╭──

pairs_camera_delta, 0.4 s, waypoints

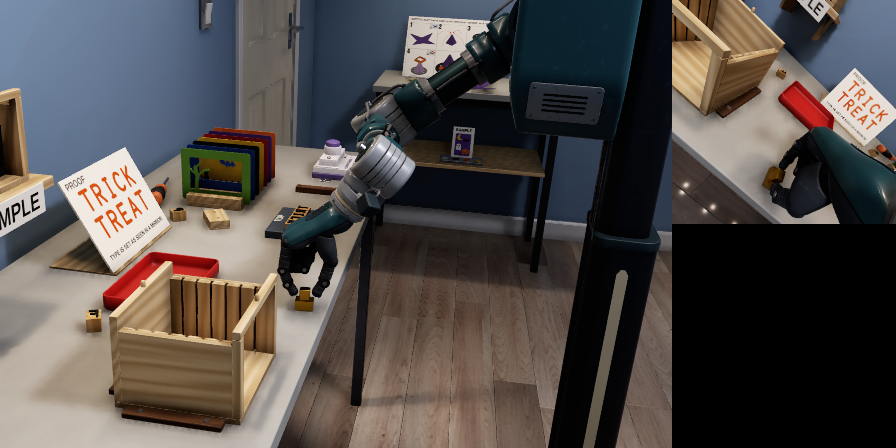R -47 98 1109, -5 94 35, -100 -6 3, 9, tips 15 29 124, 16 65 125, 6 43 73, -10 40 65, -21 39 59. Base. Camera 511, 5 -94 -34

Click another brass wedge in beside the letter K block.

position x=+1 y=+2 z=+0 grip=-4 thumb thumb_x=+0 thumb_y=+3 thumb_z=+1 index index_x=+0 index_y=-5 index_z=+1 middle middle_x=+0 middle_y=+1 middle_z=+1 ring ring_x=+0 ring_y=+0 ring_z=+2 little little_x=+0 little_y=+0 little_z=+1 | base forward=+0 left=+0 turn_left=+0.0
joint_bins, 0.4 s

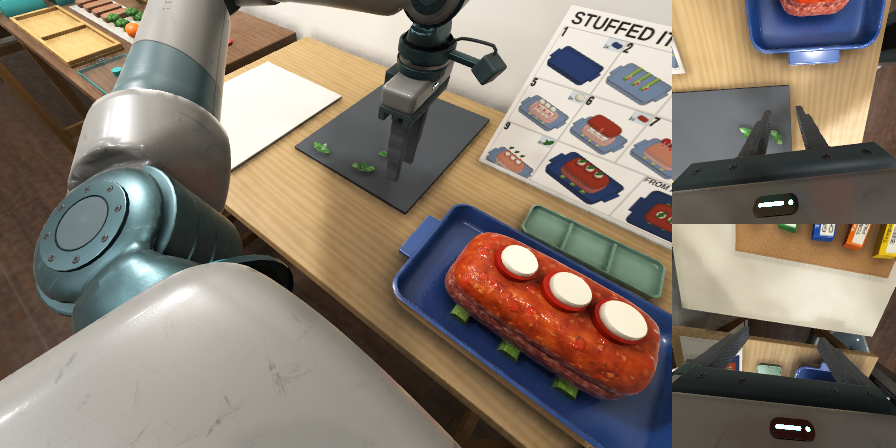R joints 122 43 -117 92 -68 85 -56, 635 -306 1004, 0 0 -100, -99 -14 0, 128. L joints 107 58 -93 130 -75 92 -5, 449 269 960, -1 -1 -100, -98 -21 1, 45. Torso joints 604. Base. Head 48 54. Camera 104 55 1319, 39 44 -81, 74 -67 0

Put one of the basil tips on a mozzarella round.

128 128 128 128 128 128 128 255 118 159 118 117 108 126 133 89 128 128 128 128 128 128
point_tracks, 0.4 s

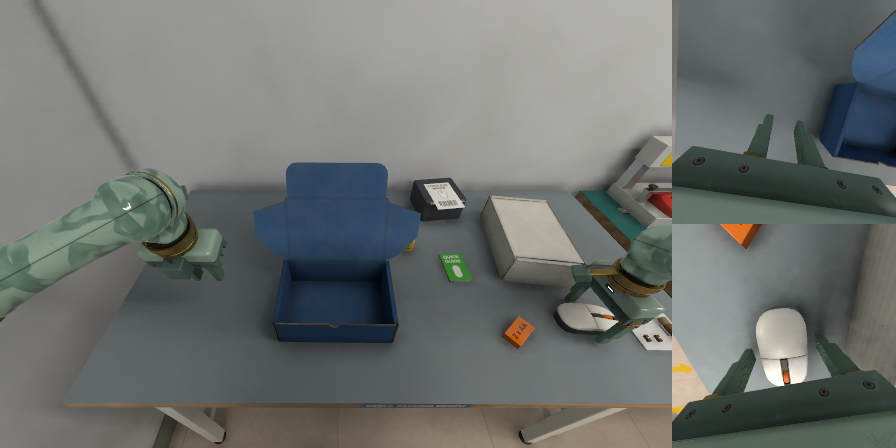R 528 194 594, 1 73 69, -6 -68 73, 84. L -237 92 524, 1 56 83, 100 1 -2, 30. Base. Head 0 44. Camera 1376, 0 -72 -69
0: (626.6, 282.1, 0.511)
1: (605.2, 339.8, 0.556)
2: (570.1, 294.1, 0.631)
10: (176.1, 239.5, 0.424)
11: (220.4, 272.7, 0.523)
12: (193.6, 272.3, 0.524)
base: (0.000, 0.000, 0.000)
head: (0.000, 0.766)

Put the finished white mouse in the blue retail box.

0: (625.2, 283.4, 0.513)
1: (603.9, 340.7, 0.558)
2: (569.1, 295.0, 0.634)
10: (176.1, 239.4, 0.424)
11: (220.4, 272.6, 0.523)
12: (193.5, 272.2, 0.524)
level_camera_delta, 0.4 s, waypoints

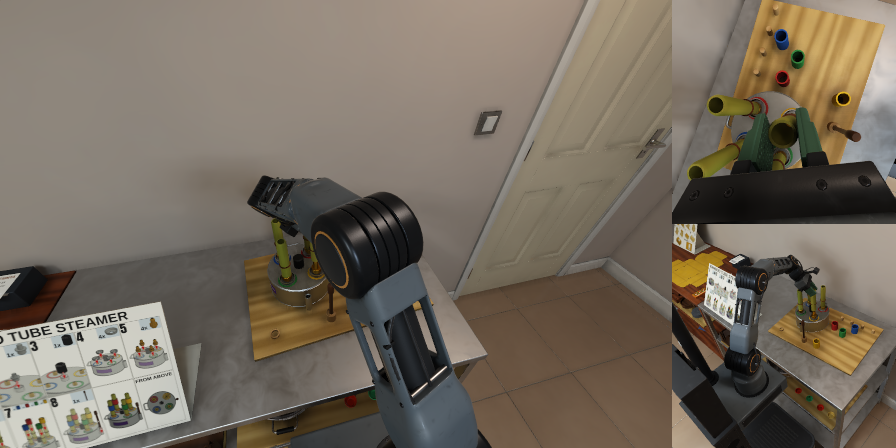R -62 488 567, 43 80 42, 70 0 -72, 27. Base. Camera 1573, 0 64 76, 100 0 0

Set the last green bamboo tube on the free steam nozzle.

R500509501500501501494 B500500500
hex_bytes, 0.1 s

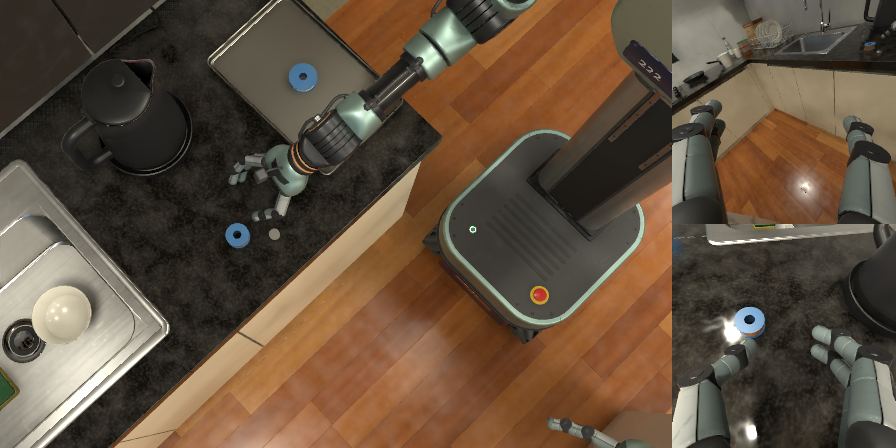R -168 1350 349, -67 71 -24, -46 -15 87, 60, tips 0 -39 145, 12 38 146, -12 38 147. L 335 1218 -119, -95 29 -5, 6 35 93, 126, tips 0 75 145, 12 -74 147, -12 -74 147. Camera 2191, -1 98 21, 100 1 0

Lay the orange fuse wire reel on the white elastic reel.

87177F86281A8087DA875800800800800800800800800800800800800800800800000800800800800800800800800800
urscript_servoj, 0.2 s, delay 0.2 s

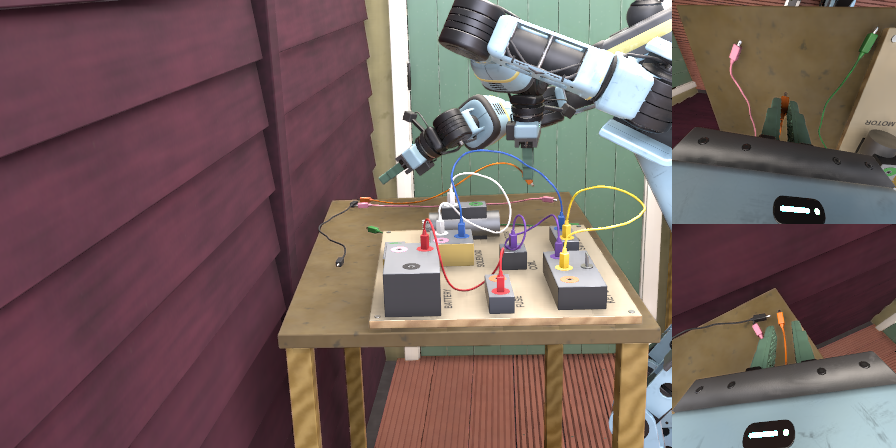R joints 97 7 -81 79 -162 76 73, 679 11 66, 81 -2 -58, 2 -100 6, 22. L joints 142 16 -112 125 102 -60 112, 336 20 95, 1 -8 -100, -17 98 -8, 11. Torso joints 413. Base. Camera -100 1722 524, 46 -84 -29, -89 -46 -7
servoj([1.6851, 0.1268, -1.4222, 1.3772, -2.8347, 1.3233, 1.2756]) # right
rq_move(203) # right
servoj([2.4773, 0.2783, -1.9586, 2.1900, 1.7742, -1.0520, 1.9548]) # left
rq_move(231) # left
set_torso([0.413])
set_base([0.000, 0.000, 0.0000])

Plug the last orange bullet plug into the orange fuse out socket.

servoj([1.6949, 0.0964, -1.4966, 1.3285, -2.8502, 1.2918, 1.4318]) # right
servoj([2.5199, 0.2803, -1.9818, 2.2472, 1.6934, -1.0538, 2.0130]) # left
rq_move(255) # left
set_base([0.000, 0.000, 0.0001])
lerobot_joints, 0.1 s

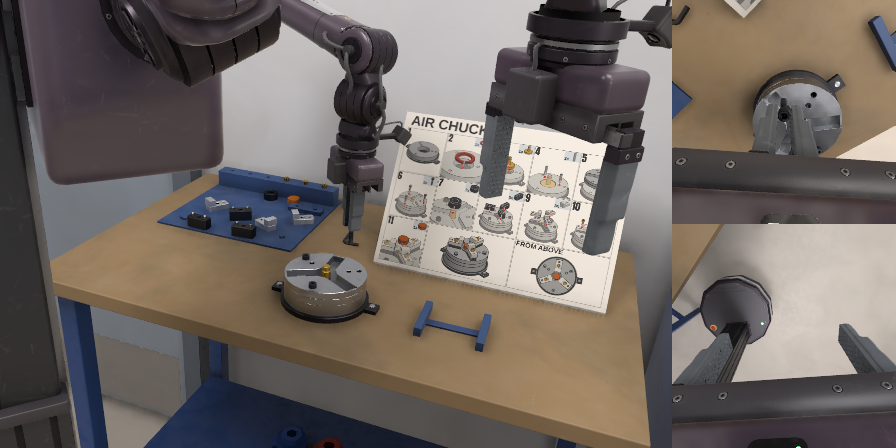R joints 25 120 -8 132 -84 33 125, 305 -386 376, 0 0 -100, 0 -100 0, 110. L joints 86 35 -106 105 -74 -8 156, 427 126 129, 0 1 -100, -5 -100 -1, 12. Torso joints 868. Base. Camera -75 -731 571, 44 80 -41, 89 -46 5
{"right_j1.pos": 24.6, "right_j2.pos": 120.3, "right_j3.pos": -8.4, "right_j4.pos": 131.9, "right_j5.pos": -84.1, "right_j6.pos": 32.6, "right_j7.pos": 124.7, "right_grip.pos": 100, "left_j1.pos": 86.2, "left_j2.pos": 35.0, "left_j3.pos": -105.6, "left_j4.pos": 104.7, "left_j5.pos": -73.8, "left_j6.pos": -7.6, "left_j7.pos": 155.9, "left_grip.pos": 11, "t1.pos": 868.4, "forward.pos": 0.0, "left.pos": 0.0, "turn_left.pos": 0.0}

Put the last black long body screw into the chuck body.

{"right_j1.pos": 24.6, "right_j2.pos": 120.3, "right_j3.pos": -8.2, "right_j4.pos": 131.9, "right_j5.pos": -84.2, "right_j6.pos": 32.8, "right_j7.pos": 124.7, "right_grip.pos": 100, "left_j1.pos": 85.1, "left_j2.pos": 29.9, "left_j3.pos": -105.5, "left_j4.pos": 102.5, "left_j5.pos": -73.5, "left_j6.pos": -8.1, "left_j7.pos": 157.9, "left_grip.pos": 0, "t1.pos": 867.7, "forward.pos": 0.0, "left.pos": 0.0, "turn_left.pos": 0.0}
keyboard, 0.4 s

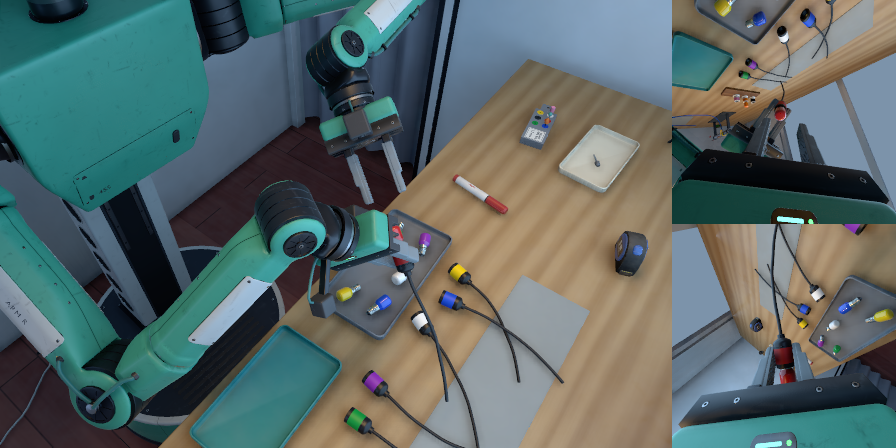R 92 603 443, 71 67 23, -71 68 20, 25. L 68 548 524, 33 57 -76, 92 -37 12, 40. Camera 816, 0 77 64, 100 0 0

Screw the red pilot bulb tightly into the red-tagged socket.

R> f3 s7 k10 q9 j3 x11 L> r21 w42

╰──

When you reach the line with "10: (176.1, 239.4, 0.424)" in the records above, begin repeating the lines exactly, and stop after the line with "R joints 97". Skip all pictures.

10: (176.1, 239.4, 0.424)
11: (220.4, 272.6, 0.523)
12: (193.5, 272.2, 0.524)
level_camera_delta, 0.4 s, waypoints

R -62 488 567, 43 80 42, 70 0 -72, 27. Base. Camera 1573, 0 64 76, 100 0 0

Set the last green bamboo tube on the free steam nozzle.

R500509501500501501494 B500500500
hex_bytes, 0.1 s

R -168 1350 349, -67 71 -24, -46 -15 87, 60, tips 0 -39 145, 12 38 146, -12 38 147. L 335 1218 -119, -95 29 -5, 6 35 93, 126, tips 0 75 145, 12 -74 147, -12 -74 147. Camera 2191, -1 98 21, 100 1 0

Lay the orange fuse wire reel on the white elastic reel.

87177F86281A8087DA875800800800800800800800800800800800800800800800000800800800800800800800800800
urscript_servoj, 0.2 s, delay 0.2 s

R joints 97 7 -81 79 -162 76 73, 679 11 66, 81 -2 -58, 2 -100 6, 22. L joints 142 16 -112 125 102 -60 112, 336 20 95, 1 -8 -100, -17 98 -8, 11. Torso joints 413. Base. Camera -100 1722 524, 46 -84 -29, -89 -46 -7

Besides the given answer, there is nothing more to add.